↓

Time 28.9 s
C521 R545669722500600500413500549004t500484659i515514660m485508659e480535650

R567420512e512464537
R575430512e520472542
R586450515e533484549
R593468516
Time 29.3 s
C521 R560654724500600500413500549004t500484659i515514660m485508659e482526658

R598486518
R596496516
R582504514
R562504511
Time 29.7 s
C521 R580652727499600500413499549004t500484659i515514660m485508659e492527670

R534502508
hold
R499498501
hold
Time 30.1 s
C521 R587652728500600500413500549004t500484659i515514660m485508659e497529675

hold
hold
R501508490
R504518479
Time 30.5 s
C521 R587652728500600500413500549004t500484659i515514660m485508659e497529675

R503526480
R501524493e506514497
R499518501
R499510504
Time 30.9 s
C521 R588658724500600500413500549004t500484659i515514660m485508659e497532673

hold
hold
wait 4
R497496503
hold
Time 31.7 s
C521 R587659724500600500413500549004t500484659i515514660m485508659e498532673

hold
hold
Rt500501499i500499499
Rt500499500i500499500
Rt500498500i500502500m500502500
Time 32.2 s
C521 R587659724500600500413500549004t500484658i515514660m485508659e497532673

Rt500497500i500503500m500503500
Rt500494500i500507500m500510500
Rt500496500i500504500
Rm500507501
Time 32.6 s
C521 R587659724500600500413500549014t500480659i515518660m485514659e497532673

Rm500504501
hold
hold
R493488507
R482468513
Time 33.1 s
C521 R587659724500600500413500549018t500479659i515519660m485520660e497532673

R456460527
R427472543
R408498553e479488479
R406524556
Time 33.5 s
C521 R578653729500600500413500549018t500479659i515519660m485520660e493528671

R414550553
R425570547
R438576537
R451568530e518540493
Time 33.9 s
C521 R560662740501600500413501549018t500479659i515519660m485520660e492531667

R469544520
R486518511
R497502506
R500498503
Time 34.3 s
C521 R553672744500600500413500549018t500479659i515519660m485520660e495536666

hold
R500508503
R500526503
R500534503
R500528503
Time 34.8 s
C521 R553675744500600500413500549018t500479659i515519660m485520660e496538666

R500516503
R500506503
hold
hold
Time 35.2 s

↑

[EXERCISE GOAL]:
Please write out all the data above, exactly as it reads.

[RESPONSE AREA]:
Time 28.9 s
C521 R545669722500600500413500549004t500484659i515514660m485508659e480535650

R567420512e512464537
R575430512e520472542
R586450515e533484549
R593468516
Time 29.3 s
C521 R560654724500600500413500549004t500484659i515514660m485508659e482526658

R598486518
R596496516
R582504514
R562504511
Time 29.7 s
C521 R580652727499600500413499549004t500484659i515514660m485508659e492527670

R534502508
hold
R499498501
hold
Time 30.1 s
C521 R587652728500600500413500549004t500484659i515514660m485508659e497529675

hold
hold
R501508490
R504518479
Time 30.5 s
C521 R587652728500600500413500549004t500484659i515514660m485508659e497529675

R503526480
R501524493e506514497
R499518501
R499510504
Time 30.9 s
C521 R588658724500600500413500549004t500484659i515514660m485508659e497532673

hold
hold
wait 4
R497496503
hold
Time 31.7 s
C521 R587659724500600500413500549004t500484659i515514660m485508659e498532673

hold
hold
Rt500501499i500499499
Rt500499500i500499500
Rt500498500i500502500m500502500
Time 32.2 s
C521 R587659724500600500413500549004t500484658i515514660m485508659e497532673

Rt500497500i500503500m500503500
Rt500494500i500507500m500510500
Rt500496500i500504500
Rm500507501
Time 32.6 s
C521 R587659724500600500413500549014t500480659i515518660m485514659e497532673

Rm500504501
hold
hold
R493488507
R482468513
Time 33.1 s
C521 R587659724500600500413500549018t500479659i515519660m485520660e497532673

R456460527
R427472543
R408498553e479488479
R406524556
Time 33.5 s
C521 R578653729500600500413500549018t500479659i515519660m485520660e493528671

R414550553
R425570547
R438576537
R451568530e518540493
Time 33.9 s
C521 R560662740501600500413501549018t500479659i515519660m485520660e492531667

R469544520
R486518511
R497502506
R500498503
Time 34.3 s
C521 R553672744500600500413500549018t500479659i515519660m485520660e495536666

hold
R500508503
R500526503
R500534503
R500528503
Time 34.8 s
C521 R553675744500600500413500549018t500479659i515519660m485520660e496538666

R500516503
R500506503
hold
hold
Time 35.2 s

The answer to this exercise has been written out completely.